Tuesday, February 22, 2005

Misc: Requiem for an idol

Hunter S. Thompson died yesterday.

Apparently it was suicide, a self-inflicted gunshot wound. Thompson himself would probably cry conspiracy.

If I were to draw up a list of the top five authors who have influnced my writing, he would be on it. If I were to draw up a list of the top five authors who have influence my life. He would be on it.

His best known work, of course, was Fear and Loathing in Las Vegas. As seminal a book as that was, I was far more changed by his first written novel: The Rum Diaries and his first published novel: Hell's Angels.

For in them both Thompson put forward a new kind of journalism (called now New Journalism; Thompson preferred Gonzo Journalism) in which the writer is integerally part of the events he or she writes about.

And how could it be any other way? I worked for nearly four years as a journalist and any piece that didn't require a side wasn't worth writing about, and any piece that did require a side could never be objective. It's a lie to keep the journalist out of the journalism, for then people believe the facts printed in an inch wide column instead of understanding how selective--concious or unconcious--those facts are. And often, unsubstantiated.

No, far better to be in the story, let the reader know that they are getting an issue filtered through someone.

But Thompson was more than the way he influenced journalism. It was what less what he wrote about than his attitude toward life that won him acclaim. He said what he thought, no matter the consequences.

He was fearless. Suicidally fearless. It was his writings about riding with a Hell's Angel gang (and, ultimately, being beaten by them and left for dead), his writings about being a stringer in Puerto Rico, stealing rum from press conventions and seducing a woman thought it probably meant his life (and, ultimately, getting beaten by a gang of Puerto Ricans and left for dead) that made me go--at my impressionble young age--"this is it! This is life! In the thick of a story worth telling and then living to tell it! This is how it must be done!"

And any who know me know how much that sentiment drives me to this day.

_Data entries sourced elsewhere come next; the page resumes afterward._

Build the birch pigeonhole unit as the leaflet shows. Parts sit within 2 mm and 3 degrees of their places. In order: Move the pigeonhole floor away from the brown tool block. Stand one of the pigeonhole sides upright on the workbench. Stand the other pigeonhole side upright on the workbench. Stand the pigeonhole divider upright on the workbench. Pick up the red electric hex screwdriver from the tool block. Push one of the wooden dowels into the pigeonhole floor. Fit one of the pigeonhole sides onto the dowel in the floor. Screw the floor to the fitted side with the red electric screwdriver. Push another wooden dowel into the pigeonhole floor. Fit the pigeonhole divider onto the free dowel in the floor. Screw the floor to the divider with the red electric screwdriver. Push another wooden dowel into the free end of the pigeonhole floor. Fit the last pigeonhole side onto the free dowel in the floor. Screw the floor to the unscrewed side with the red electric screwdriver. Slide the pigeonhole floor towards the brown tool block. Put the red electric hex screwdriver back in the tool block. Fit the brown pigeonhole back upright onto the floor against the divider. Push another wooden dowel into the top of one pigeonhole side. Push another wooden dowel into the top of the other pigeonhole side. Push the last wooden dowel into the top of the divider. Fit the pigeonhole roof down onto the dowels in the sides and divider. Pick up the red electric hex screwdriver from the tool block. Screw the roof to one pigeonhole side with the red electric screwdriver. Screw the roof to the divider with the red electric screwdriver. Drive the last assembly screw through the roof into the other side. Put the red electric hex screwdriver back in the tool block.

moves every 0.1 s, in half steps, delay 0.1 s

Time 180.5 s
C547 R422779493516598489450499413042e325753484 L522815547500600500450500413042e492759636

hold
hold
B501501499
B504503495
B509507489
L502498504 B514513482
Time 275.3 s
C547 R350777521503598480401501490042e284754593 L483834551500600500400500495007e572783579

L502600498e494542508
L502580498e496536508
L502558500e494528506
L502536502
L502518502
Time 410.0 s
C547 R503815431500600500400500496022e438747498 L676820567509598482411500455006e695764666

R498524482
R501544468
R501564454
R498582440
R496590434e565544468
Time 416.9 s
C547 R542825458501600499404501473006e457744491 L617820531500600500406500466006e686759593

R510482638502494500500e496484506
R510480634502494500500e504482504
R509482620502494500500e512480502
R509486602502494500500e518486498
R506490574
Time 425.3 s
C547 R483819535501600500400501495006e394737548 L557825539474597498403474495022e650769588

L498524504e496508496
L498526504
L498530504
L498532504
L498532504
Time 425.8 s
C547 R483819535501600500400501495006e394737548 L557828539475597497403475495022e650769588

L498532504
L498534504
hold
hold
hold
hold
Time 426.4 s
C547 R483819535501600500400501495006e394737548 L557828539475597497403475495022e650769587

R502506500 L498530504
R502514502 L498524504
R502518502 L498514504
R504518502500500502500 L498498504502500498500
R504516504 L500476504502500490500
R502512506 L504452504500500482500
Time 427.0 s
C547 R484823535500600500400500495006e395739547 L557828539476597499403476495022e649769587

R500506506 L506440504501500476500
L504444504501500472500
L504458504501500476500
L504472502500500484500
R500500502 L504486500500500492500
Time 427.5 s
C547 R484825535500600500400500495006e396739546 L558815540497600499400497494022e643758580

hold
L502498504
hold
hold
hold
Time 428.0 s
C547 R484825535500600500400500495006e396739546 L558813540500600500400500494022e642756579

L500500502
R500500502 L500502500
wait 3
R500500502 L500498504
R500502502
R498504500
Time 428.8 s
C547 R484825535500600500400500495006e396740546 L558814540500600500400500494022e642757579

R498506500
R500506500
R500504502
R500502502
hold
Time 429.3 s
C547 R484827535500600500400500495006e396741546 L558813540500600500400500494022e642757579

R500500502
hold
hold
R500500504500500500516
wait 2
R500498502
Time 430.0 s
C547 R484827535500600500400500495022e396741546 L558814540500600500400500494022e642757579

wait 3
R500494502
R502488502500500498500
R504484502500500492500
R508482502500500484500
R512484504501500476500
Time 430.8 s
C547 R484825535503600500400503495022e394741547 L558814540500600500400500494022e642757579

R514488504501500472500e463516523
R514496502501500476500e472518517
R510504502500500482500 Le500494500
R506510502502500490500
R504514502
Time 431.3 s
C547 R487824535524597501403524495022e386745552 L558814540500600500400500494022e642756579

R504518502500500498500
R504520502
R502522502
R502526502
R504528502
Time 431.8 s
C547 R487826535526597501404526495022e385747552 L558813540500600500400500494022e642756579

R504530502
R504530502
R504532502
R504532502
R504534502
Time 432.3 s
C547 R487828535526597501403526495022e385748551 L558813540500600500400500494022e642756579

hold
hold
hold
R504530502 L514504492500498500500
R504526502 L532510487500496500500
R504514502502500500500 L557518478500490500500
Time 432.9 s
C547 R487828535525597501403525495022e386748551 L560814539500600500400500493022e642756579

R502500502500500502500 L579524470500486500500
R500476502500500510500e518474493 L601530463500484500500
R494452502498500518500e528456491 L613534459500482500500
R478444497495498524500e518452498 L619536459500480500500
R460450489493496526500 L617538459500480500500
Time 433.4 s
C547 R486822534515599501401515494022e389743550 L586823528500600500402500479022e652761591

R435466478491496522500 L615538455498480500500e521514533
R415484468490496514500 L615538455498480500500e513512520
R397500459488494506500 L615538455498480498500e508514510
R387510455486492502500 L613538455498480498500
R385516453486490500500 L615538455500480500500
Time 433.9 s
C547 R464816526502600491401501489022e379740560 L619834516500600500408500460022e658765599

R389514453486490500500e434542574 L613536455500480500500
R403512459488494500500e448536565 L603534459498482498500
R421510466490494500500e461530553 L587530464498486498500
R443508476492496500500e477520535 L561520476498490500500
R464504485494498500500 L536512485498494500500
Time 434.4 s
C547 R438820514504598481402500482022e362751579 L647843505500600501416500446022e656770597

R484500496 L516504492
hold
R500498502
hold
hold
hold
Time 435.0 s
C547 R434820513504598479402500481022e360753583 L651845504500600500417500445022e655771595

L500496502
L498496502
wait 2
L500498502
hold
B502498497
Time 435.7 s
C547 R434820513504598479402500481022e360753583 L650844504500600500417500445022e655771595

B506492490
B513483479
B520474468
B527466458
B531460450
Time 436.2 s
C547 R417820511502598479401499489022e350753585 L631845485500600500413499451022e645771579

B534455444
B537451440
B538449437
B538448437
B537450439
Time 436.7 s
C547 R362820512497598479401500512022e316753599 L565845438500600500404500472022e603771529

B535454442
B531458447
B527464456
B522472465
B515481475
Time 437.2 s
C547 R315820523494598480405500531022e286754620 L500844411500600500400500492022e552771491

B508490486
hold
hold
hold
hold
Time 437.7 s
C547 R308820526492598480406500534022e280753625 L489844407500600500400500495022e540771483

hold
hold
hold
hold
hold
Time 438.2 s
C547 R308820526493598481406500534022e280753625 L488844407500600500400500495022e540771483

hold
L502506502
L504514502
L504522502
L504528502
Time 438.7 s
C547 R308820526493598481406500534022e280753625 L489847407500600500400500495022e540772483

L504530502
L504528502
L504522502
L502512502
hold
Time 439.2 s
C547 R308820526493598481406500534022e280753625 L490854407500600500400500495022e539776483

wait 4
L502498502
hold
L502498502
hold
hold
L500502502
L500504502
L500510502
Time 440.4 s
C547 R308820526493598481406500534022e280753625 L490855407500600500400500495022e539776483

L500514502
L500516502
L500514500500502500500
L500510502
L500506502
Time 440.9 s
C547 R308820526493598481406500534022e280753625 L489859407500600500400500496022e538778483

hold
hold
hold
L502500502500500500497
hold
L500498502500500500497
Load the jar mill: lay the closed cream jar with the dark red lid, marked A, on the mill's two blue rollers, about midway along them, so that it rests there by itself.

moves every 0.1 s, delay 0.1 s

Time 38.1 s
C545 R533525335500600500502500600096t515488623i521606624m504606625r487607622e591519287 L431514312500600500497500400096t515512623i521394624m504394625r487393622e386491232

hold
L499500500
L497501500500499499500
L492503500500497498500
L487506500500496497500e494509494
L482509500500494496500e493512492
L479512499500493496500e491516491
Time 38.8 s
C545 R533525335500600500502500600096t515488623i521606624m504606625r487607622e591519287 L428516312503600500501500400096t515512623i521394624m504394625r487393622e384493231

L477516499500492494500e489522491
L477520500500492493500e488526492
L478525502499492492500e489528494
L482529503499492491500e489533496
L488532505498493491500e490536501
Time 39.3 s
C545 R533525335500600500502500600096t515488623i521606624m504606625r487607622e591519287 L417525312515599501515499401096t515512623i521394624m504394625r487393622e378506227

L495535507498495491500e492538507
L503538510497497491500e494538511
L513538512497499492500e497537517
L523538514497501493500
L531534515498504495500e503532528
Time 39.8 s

There is a line; there is a limit. After I got mugged, sitting in my room and staring at a wall, I wondered how much longer I had until I hit it. Was I pushing it too far? When would there come a story that I wouldn't live to tell? Did I--and I had this thought, recollecting The Rum Diaries--want to be beaten to within an inch of my life and left for dead? Or more? Is that why I did things like walk home alone at 3:00 in the morning in Ukraine? Jumped off of buildings? Raced 120 MPH down desert roads?

Because I had wanted to be fearless like Thompson: suicidally fearless.

But the end did come for Thompson. He found his line; his limit. But he touched the world. Journalism will never be the same because of him. Part of a generation saw themselves in his words. And part of a new generation grew up with them, was influenced by them, myself included. It's entirely likely that without Thompson I would never have come to Ukraine, because he and others planted a need in me for an other-than-ordinary life.

The man was crazy, no doubt, but that was part of his appeal. I was not surprised to learn that he killed himself, although I was sad. I don't know if he was a good man, but he will be missed, and he will be remembered, and that, I'm sure, was enough for him.

Rest in peace, Hunter. Rest in peace. I, for one, will miss you.